Her father died in 1991 when Léa was just 17.

"We never talked about his past. My mother told us not to ask questions, since it was painful to him. 'Your father should never have had children,' " Léa said her mother once remarked. Léa has struggled with depression and has spent time in psychiatric wards.

"If these children feel their father has committed some sort of treason, they may feel to have to repair something, to atone for what they consider a fault," psychologist Bonicel said.

"They may feel guilty to exist even though they know their father was not a priest anymore when they were born," she added. "If they cannot talk about it, the burden of what is not said is heavier to bear. When we are wounded, we all react differently: Some wounds are like gangrene and cause a lot of damage to the victim. Others can be fertile and give strength. There is no general behavior pattern."

"When I was 17, a neighbor told me my father was the village priest," Sylvie told NCR. It was such a shock "that I lost my hearing completely. I did not want to hear anything anymore. Everything became clear: why my mother did not show any love for me and why I was insulted and felt rejected by the whole village. My mother may have hoped the priest would marry her, but he did not want to."

Sylvie, who is now in her 40s, answered NCR's questions on the condition of not giving her full name.

"It took me five years to regain my hearing. I knew God would not abandon me," she added.

Not every child of a priest or former priest has had such a hard time dealing with their father's previous life. Basile and Raphaëlle de Truchis, both in their late 20s, talk about it very freely.

"I remember very well when our parents told us over dinner that Dad was a priest before being married," Raphaëlle recalled. "We asked a lot of questions, but I do not remember it being difficult for us. We went to church, catechism, our parents have always been involved in parish activities."

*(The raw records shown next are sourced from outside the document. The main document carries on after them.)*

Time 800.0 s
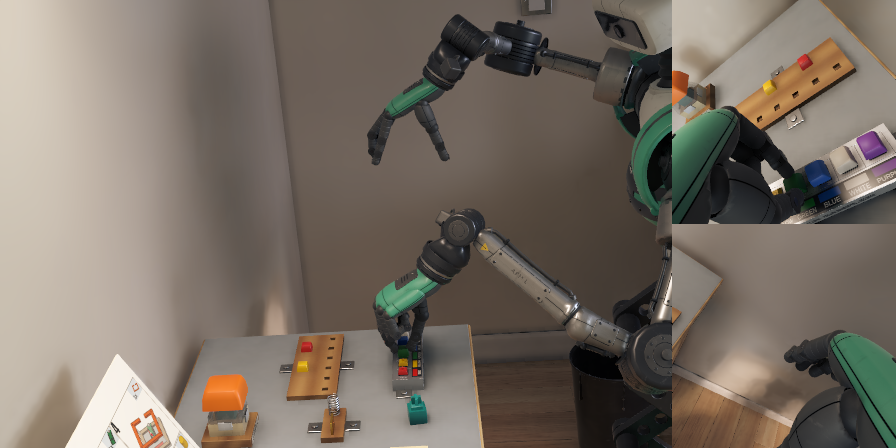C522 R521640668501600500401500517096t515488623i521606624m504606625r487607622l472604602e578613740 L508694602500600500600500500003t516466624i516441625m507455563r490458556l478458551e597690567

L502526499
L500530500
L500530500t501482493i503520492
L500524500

The family lived in a suburb of Paris where the neighbors' opinions, if they had any, did not really matter.

Pope Francis has spoken clearly about the responsibility of priests who have children.

"When a priest fathers a child, his first duty is towards this child. He has a duty to leave the ministry and take care of his child, even if he decides not to marry the woman. Because that child has as much right to a father who is physically present as it does to a mother," he wrote in his book On Heaven and Earth, published while he was archbishop of Buenos Aires, Argentina.

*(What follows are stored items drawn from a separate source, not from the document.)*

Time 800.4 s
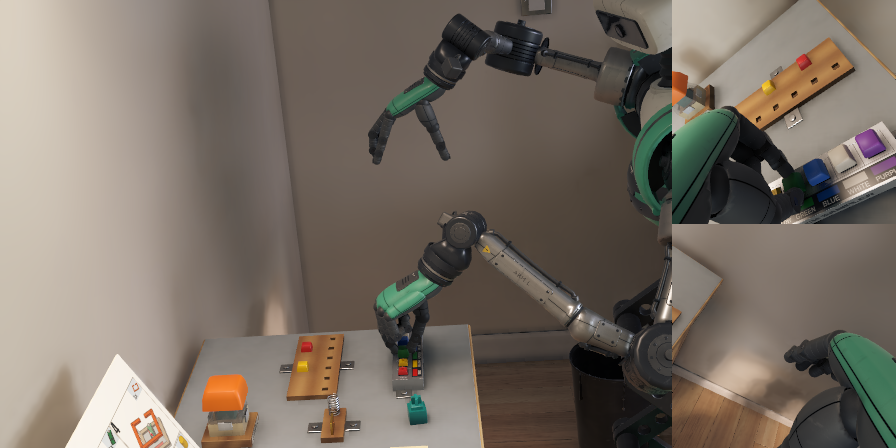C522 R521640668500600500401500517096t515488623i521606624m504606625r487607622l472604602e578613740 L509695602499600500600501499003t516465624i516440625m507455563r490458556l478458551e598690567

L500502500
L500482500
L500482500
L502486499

"We do not always know of children of priests," said Bishop Guy Thomazeau, former head of the Montpellier Archdiocese in Southern France and former president of the French bishops' commission for family affairs. "We do provide financial support for these children when we can. But often, the family wants to keep the secret about the father's past, or prefers to move to another diocese."

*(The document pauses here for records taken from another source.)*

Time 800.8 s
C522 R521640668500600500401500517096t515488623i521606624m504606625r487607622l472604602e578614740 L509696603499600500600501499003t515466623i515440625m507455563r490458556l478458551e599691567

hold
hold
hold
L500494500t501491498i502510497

Breaking the law of silence is at the core of the question: "It's about time the Catholic Church made a distinction between an apostolic life and celibacy," argues former priest Michel de Truchis.

The Catholic Church has frowned upon priests marrying for centuries, stating so at the Council of Elvira at the beginning of the fourth century. But it wasn't until the Gregorian Reform in the 11th century that the church forbade it entirely, for fear of seeing financial resources drained by families of priests. This was not the only reason, though, explained Alain Cabantous, former modern history professor at University of Paris-I, Panthéon-Sorbonne.

"The aim of the Gregorian Reform was mainly to stress the importance of the status of the priest," he said. "He was not an ordinary man. He was someone special, belonging to a sacred sphere."

[Elisabeth Auvillain is a freelance journalist based in Paris.]

A version of this story appeared in the July 12-25, 2019 print issue under the headline: French priests' children get answers.